Soprano So Young Park, who has earned quite the local following for herself after consistently stellar performances in LA Opera productions, again showed off her heartbreakingly delicate vibrato during the third section denoting love and the surrender of passion. “The girl without a lover misses out on all pleasures,” echoed Park, whose radiant legato shone through the sound-friendly auditorium like a spotlight refracted into the shape of a beautiful snowflake. Blessed with a vibrato as crisp as the air on a winter’s morning, Park nimbly transitioned between intervals, playing her part vis-à-vis Powell, who pleadingly sang lyrics such as, “Mandaliet, my lover does not come.” This exemplified the push-pull dynamism of romance that was also bandied back and forth in a battle of the sexes among the sea of choral singers.

The “Blanziflor et Helena” section of Carmina Burana culminates with “Hail, light of the world; Hail, rose of the world” before the unilaterally about-face coda of “Fortuna Imperatrix Mundi” resoundingly warns again of an “ever waxing or waning; hateful life.” Shortly thereafter, we make our way through to the denouement of the thrilling voyage, only to learn that the end mirrors the beginning: “Now through the game I bring my bare back to your villainy.” Despite the pall of uncertainty prevailing in Orff’s Carmina Burana, as opposed to Bernstein’s Chichester Psalms, we are apt to, at the very least, take a great solace in the cycle of existence that determines our destiny — fortunate or unfortunate.

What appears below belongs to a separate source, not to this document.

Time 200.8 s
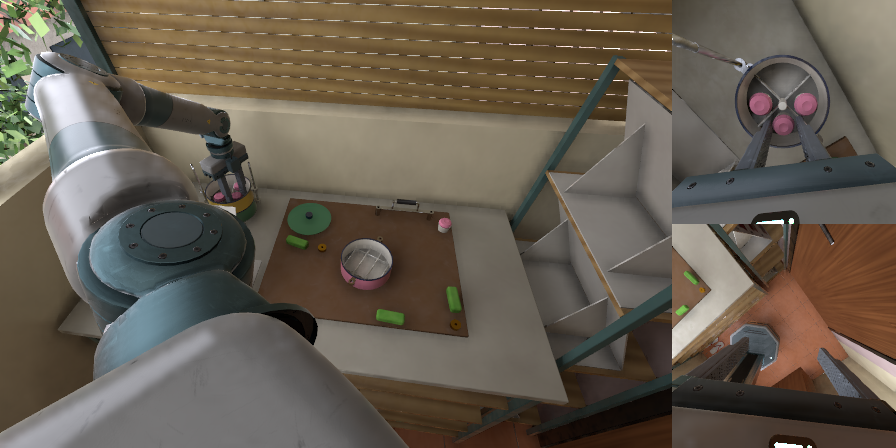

Gershon, agleam with baton-flitting fervency, and flanked by the virtuoso LA Master Chorale, Los Angeles Children’s Chorus, and soloists, assiduously crafted an intensely cathartic experience for those who attended the Walt Disney Concert Hall on September 23rd and 24th. The word “epic” has a tendency to be treated loosely, and without much care, but the Carmina Burana spectacular was exactly that and much more.